Another precaution to use when reproducing system hangs is to mount all your disks as read-only (or unmount them). If the disks are read-only or unmounted, there's no risk of damaging the filesystem or leaving it in an inconsistent state. Another possibility is using a computer that mounts all of its filesystems via NFS, the network file system. The "NFS-Root" capability must be enabled in the kernel, and special parameters must be passed at boot time. In this case you'll avoid any filesystem corruption without even resorting to SysRq, because filesystem coherence is managed by the NFS server, which is not brought down by your device driver.

The debugger must be invoked as though the kernel were an application. In addition to specifying the filename for the uncompressed kernel image, you need to provide the name of a core file on the command line. For a running kernel, that core file is the kernel core image, /proc/kcore. A typical invocation of gdb looks like the following:

The first argument is the name of the uncompressed kernel executable, not the zImage or bzImage or anything compressed.

The second argument on the gdb command line is the name of the core file. Like any file in /proc, /proc/kcore is generated when it is read. When the read system call executes in the /proc filesystem, it maps to a data-generation function rather than a data-retrieval one; we've already exploited this feature in "Using the /proc Filesystem" earlier in this chapter. kcore is used to represent the kernel "executable" in the format of a core file; it is a huge file because it represents the whole kernel address space, which corresponds to all physical memory. From within gdb, you can look at kernel variables by issuing the standard gdb commands. For example, p jiffies prints the number of clock ticks from system boot to the current time.

When you print data from gdb, the kernel is still running, and the various data items have different values at different times; gdb, however, optimizes access to the core file by caching data that has already been read. If you try to look at the jiffies variable once again, you'll get the same answer as before. Caching values to avoid extra disk access is a correct behavior for conventional core files, but is inconvenient when a "dynamic" core image is used. The solution is to issue the command core-file /proc/kcore whenever you want to flush the gdb cache; the debugger prepares to use a new core file and discards any old information. You won't, however, always need to issue core-file when reading a new datum; gdb reads the core in chunks of a few kilobytes and caches only chunks it has already referenced.

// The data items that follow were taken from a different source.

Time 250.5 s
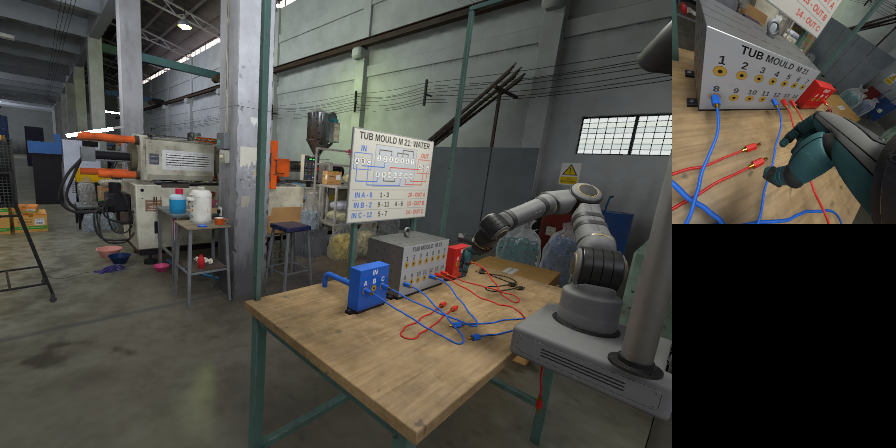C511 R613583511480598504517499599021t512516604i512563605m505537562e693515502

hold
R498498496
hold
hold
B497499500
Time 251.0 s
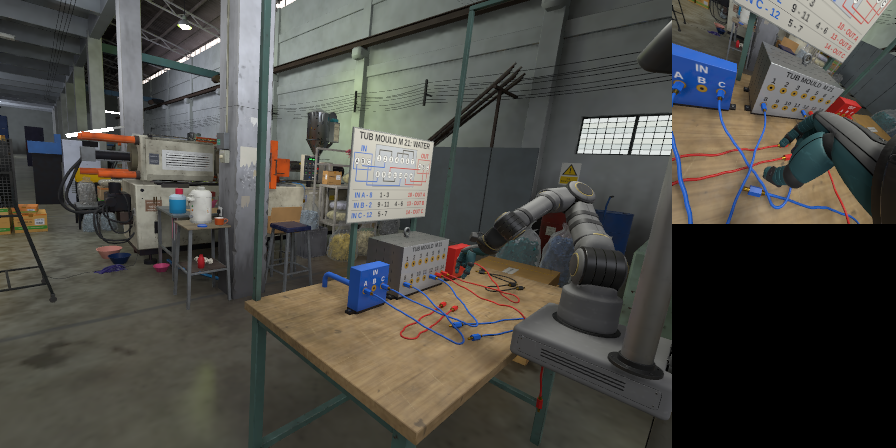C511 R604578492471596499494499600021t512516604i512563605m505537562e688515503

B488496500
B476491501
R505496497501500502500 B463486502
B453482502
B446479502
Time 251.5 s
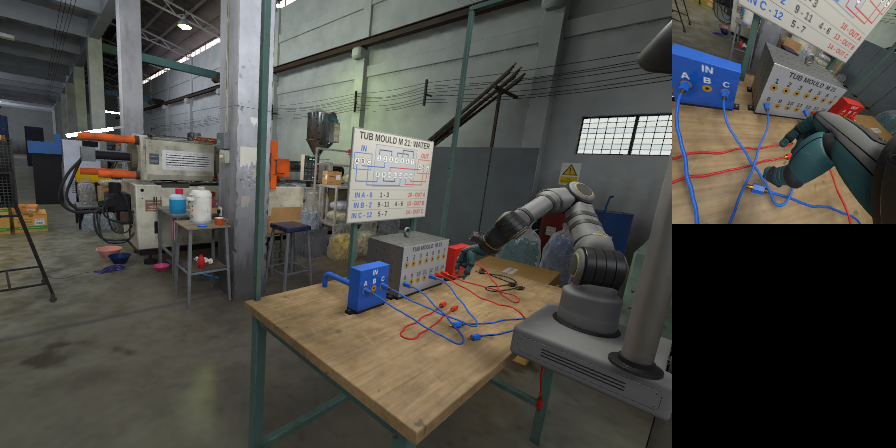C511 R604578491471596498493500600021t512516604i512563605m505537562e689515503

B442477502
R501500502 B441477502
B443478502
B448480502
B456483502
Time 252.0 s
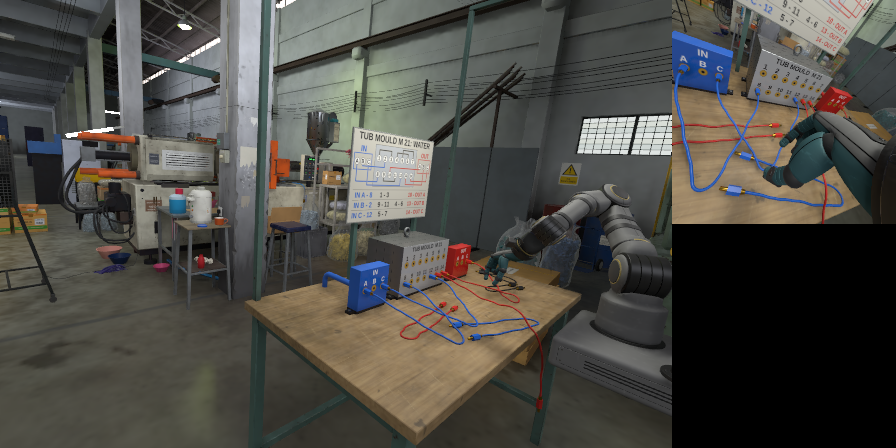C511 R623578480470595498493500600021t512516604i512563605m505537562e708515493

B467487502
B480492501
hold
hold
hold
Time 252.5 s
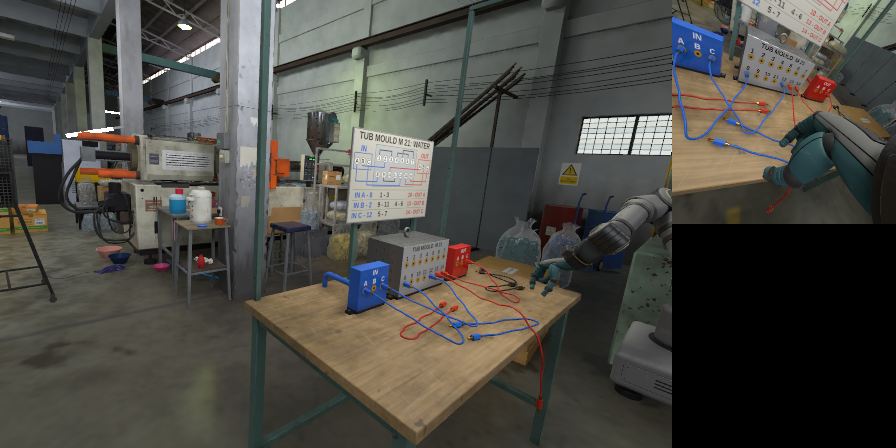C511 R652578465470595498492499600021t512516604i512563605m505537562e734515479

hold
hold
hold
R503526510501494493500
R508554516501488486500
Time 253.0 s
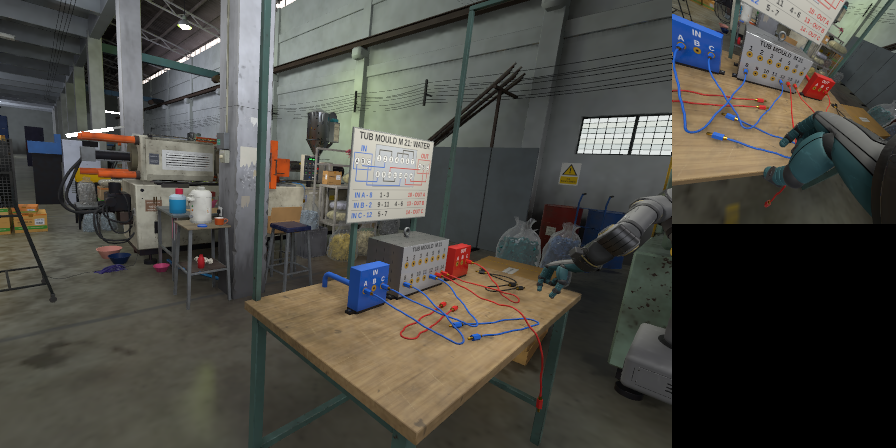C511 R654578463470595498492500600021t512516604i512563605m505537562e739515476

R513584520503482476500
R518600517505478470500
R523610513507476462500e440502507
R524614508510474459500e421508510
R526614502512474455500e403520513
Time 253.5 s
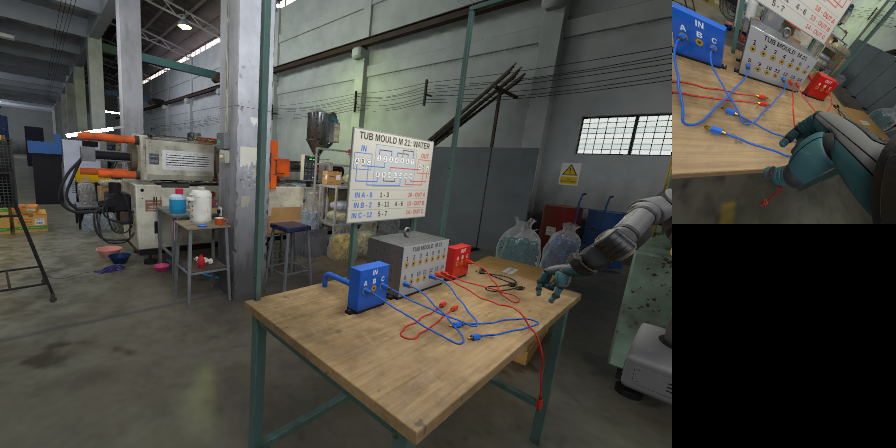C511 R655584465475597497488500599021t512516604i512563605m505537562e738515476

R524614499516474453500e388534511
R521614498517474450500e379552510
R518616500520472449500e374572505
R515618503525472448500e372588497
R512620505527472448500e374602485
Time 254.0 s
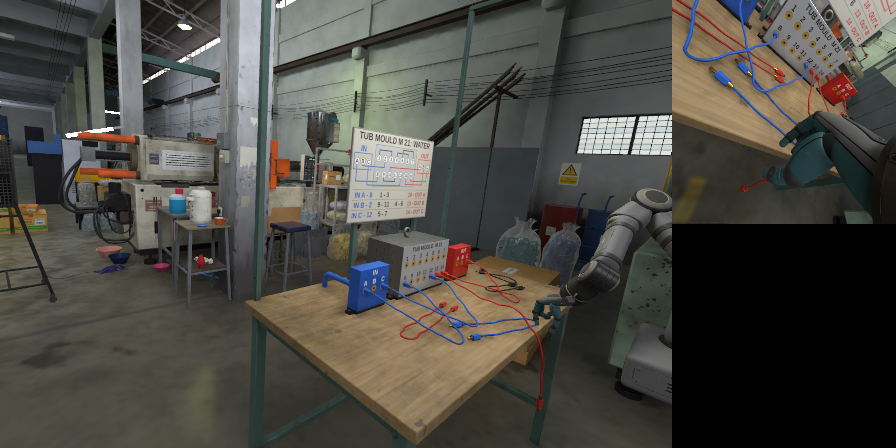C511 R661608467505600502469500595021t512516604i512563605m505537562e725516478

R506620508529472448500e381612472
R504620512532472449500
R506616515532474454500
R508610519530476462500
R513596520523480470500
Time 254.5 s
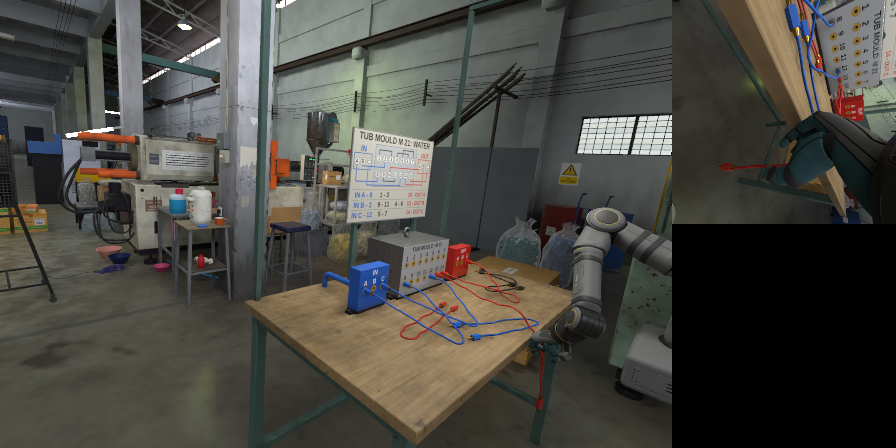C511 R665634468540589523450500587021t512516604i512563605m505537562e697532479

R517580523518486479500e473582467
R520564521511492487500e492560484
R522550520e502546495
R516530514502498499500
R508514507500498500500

Numerous capabilities normally provided by gdb are not available when you are working with the kernel. For example, gdb is not able to modify kernel data; it expects to be running a program to be debugged under its own control before playing with its memory image. It is also not possible to set breakpoints or watchpoints, or to single-step through kernel functions.

On non-PC computers, the game is different. On the Alpha, make boot strips the kernel before creating the bootable image, so you end up with both the vmlinux and the vmlinux.gzfiles. The former is usable by gdb, and you can boot from the latter. On the SPARC, the kernel (at least the 2.0 kernel) is not stripped by default.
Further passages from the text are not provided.